Friday, October 15, 2004

High fiber anxiety

While the FCC yesterday seemed to hand the RBOCs back a significant degree of control over their destinies with the decision on FTTH (Om Malik's stinging assessment is here: http://www.gigaom.com/2004/10/shrinking_consum.php), Europe is shaping up to be a horse of a different color, at least in countries like the Netherlands. Housing corporations are big in the Netherlands (and in other parts of Europe, an issue we covered in some depth in EuroTelcorama No. 5) - they own about 3m of the 7m homes in the Dutch market, and increasingly are looking to differentiate themselves by offering additional features and services, and that includes FTTH.
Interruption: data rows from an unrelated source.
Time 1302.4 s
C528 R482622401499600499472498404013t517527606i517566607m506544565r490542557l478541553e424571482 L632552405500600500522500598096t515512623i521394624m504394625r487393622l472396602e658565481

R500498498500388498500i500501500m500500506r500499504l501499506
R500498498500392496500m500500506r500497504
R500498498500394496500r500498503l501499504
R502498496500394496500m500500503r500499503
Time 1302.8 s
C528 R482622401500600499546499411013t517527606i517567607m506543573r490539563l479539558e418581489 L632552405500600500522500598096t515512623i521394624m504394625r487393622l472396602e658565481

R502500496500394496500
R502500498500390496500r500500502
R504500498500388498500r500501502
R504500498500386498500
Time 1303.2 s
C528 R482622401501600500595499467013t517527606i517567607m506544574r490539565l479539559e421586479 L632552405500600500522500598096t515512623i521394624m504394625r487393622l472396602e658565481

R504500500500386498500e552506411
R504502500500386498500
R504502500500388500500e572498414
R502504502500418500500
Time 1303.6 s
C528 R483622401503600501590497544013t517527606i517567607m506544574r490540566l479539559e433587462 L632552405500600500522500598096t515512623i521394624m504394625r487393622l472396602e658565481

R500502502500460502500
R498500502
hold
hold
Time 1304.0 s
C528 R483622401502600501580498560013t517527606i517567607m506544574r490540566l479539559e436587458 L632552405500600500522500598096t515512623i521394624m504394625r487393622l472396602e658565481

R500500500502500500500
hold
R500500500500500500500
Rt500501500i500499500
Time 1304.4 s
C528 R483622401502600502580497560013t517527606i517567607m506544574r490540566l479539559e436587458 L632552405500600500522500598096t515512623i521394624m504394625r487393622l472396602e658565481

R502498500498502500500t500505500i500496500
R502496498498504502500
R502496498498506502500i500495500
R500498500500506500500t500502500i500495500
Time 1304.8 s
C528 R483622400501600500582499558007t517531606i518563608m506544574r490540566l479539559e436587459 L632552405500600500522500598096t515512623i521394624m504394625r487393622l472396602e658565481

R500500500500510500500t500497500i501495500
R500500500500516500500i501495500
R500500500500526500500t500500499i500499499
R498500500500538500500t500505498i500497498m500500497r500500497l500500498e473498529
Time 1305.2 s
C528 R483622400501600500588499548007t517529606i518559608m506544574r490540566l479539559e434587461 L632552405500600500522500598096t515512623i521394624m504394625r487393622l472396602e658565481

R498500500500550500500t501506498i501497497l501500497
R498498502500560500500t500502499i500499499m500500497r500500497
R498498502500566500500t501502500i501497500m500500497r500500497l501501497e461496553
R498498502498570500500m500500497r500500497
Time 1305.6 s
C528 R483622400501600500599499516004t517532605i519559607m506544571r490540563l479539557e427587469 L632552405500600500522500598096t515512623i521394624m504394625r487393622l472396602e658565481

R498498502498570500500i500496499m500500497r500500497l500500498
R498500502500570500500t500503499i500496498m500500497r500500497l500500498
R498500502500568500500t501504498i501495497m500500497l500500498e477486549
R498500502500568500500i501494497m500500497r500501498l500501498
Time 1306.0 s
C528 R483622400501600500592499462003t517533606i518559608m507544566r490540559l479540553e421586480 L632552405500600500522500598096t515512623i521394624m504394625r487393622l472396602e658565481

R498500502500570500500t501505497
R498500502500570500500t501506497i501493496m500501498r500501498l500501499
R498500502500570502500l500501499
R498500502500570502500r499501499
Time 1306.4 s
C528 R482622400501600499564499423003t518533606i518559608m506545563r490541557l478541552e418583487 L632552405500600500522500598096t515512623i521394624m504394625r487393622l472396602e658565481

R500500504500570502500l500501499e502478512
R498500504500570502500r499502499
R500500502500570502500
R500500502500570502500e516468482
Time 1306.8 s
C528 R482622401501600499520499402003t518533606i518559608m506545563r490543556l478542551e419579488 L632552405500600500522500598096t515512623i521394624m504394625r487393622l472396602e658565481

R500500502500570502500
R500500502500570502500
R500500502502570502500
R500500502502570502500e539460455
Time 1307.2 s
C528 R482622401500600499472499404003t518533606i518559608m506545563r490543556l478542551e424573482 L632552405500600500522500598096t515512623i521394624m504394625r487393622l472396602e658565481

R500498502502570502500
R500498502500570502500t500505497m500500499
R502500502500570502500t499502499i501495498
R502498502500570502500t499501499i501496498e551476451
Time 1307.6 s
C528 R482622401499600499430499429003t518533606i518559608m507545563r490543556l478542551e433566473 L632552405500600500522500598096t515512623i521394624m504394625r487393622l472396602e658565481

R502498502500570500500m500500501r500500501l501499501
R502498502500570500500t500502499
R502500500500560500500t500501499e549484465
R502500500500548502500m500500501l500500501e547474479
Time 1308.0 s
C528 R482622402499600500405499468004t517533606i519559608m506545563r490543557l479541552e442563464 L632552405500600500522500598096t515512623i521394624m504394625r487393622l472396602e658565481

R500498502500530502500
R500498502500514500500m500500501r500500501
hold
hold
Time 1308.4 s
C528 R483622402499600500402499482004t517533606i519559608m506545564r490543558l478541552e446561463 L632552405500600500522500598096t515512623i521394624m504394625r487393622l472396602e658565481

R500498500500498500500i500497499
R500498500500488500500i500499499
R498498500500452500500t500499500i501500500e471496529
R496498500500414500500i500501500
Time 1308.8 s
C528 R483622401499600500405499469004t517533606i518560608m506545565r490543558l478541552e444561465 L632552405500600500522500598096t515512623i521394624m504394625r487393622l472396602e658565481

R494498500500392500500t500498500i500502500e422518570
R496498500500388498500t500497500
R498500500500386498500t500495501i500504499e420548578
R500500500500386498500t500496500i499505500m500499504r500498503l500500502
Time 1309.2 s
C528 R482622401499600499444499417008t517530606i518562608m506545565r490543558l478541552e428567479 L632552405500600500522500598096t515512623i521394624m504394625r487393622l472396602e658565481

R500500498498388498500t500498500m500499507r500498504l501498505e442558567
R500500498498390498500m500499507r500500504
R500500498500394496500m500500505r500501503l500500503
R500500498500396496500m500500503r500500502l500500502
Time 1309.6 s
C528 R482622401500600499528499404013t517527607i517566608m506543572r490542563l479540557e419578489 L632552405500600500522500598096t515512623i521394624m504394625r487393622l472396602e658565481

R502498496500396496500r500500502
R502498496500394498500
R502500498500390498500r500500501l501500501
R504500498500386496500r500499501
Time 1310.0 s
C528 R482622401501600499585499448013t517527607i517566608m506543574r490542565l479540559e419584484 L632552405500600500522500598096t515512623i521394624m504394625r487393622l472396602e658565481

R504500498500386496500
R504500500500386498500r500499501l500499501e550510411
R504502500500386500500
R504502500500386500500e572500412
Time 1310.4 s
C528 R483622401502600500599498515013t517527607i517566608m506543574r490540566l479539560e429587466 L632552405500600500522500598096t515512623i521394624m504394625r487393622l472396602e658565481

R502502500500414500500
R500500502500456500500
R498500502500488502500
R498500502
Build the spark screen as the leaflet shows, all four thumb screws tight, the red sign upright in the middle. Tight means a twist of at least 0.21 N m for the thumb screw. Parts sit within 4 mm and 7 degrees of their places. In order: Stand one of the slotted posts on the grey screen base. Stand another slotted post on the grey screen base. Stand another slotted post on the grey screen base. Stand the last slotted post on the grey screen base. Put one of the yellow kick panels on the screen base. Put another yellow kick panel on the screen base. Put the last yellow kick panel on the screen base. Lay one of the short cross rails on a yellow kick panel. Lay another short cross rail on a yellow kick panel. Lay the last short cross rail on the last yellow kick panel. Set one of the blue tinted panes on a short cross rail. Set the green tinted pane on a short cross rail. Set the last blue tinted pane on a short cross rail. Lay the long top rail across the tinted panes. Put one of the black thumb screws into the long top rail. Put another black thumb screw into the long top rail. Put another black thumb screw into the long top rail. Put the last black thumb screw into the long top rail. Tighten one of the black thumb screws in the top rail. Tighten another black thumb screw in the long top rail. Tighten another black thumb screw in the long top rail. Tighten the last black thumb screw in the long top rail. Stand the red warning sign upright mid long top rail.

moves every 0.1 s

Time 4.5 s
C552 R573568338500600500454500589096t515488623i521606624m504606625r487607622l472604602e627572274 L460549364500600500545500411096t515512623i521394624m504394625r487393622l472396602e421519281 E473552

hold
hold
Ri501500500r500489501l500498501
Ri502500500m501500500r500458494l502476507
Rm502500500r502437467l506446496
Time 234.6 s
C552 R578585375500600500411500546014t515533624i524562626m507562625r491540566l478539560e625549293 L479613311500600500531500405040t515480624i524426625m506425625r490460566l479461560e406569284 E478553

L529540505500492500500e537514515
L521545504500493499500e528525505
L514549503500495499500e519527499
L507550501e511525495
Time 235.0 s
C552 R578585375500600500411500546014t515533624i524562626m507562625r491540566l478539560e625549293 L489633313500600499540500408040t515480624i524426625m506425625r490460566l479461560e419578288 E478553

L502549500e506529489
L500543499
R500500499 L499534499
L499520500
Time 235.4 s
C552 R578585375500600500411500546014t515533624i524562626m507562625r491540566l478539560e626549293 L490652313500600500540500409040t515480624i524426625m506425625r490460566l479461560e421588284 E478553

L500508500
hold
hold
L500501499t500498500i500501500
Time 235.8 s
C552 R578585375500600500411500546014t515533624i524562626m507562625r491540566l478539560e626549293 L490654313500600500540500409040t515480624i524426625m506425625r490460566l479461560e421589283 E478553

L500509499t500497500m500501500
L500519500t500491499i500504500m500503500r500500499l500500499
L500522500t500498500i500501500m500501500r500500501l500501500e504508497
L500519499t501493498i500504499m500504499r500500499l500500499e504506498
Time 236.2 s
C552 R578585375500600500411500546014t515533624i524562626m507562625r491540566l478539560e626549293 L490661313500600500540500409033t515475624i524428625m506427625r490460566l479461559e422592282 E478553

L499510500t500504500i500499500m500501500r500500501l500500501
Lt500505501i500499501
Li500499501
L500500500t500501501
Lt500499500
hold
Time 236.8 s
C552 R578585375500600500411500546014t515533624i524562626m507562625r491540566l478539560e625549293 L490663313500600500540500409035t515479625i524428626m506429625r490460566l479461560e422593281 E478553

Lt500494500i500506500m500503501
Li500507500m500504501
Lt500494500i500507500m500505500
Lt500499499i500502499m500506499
There are a number of significant projects in the pipeline (hopefully I will be in a position to update in greater detail in a few weeks' time), but already the cable companies are getting their feathers ruffled. Last week, they were so upset by the 1,500 home pilot project being launched in Tilburg en Breda, that cable association Vecai wrote a formal letter to the Dutch Housing Minister to complain
(http://www.vecai.nl/downloads/docs/Brief%20Min%20Dekker.pdf). Their case is that the housing associations are acting outside their remit, effectively with a state subsidy, and that tenants will pay in the long run in the form of higher rents.
The housing associations would probably argue that they are providing a superior service at a superior price to what the market has delivered so far, and that in fact, this issue goes further than a competitive telecoms platform. Their next step is probably to integrate security monitoring, telemedicine, and e-government services to meet the needs of an aging tenant base. This arguably makes it more of a social welfare issue than a telecom market spat, and the government would probably have a tough time arguing with that.
This tension between public policy goals and the shorter term concerns of the capital markets is an issue we may see highlighted elsewhere in Europe in the not-too-distant future (check out Bryggenet in Denmark, where the tenants of a housing development got fed up with waiting for broadband and just did it themselves http://bryggenet.dk/).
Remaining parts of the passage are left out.